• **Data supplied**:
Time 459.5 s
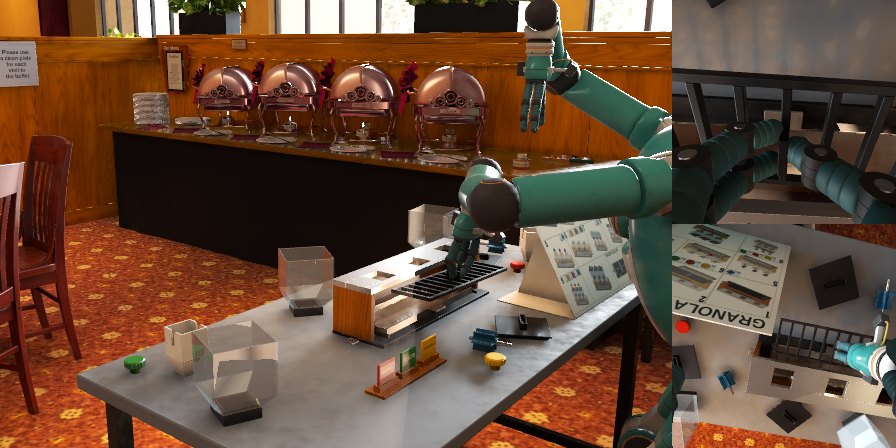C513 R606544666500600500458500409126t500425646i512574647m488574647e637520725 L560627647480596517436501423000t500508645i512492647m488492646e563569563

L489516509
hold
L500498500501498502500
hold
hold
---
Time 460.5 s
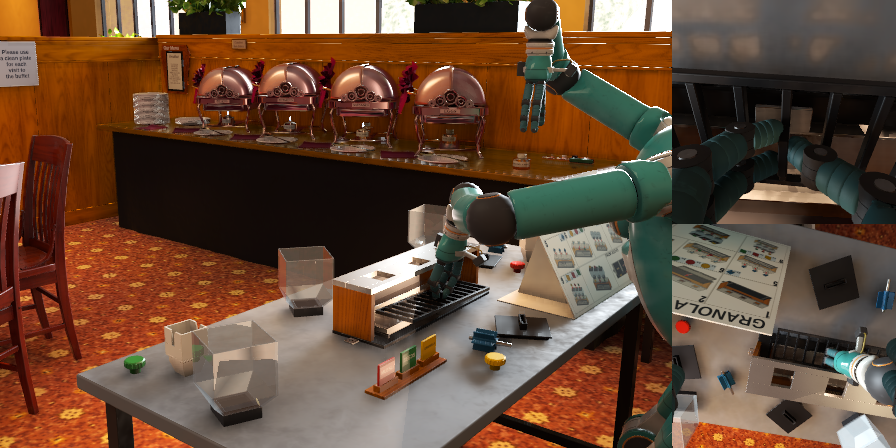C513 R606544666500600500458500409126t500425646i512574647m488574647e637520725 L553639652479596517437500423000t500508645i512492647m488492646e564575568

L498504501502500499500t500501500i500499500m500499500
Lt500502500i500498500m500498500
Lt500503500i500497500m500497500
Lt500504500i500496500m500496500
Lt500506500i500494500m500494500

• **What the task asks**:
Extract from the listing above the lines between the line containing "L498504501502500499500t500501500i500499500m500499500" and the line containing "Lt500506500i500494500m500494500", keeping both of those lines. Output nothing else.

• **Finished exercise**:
L498504501502500499500t500501500i500499500m500499500
Lt500502500i500498500m500498500
Lt500503500i500497500m500497500
Lt500504500i500496500m500496500
Lt500506500i500494500m500494500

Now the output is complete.